Yesterday

A sudden black desperation floods my soul; I’m now frantic to pull up some facts from that twelve-day vacuum. Anything at all. Moving away from the table, I begin pacing around the room, trying to jolt the information into my head. I grimace at the cobwebs in a corner of the ceiling, hoping they might trigger a revelation or two. I squint at a redbrick building outside the window. But there’s only darkness inside me, a frustrating void. I suppose it’s impossible to dredge up what I never tried to learn in the first place.

Sighing, I return to the table and continue riffling through the remaining items from Mark’s folder. I pause at a couple of invoices from the Cambridge law firm Harrison & Co. for “services rendered.” The documents are dated 20 and 24 August 1995, and show the amounts of £135 and £229. I wonder why on earth Mark needed the services of a law firm.

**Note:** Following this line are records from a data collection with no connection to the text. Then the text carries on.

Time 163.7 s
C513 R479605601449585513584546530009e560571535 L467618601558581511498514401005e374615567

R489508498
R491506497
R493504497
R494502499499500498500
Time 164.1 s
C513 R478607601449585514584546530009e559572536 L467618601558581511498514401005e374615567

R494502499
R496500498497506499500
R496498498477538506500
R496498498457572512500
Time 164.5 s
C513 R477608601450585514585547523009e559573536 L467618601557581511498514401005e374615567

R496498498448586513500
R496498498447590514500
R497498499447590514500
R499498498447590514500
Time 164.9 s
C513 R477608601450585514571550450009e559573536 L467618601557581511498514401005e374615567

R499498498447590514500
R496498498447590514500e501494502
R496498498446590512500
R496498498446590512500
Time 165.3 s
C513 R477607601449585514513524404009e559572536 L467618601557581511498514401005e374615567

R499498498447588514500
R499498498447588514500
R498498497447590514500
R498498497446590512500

There’s also a receipt for a two-carat solitaire diamond ring from the jeweler Ernest Jones, dated 13 July 1995, for the sum of £1,888.

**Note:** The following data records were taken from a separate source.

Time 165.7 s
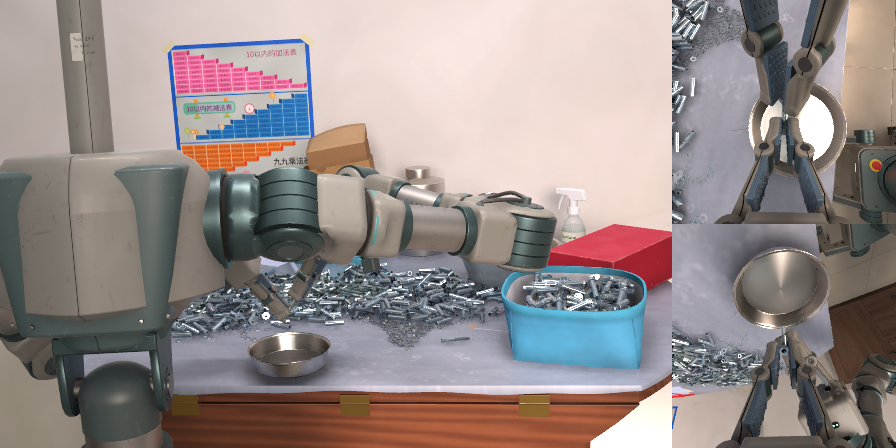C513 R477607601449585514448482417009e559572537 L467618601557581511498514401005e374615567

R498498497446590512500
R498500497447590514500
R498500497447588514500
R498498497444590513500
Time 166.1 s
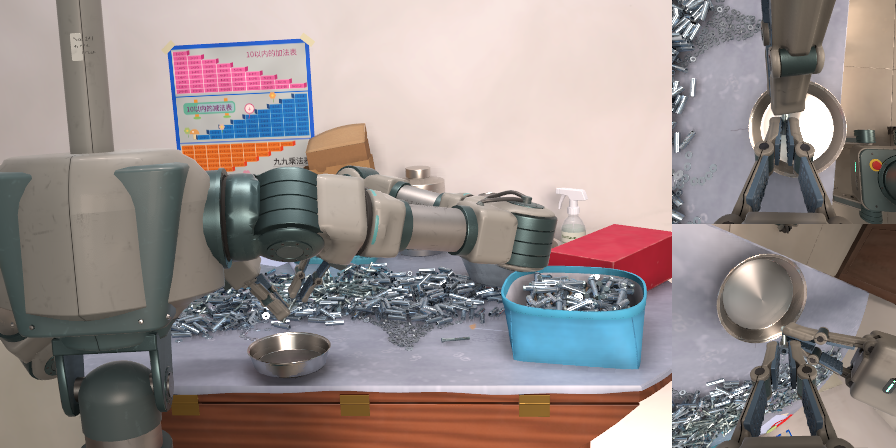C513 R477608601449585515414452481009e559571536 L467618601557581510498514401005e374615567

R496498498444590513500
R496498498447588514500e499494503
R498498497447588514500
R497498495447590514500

I suck in my breath before collapsing on Emily’s bed.

Didn’t Mark propose to me at 21:07 on 14 July 1995, on the upper balcony of the De Vere Hotel, whipping out a solitaire diamond ring as he fell on one knee? Unlike the twelve-day void in my head, this little fact rushes instantly to mind. Additional fact: I reacted by gaping at the dazzling ring, speechless for once. But as soon as my astonishment wore off and I realized that Mark truly intended to marry me, I was over the moon (though I did my best not to appear too giddy).

Incidentally, the diamond is still on my left hand. After years of wearing my engagement ring, I’d forgotten to remove it when I told Mark I wanted a divorce.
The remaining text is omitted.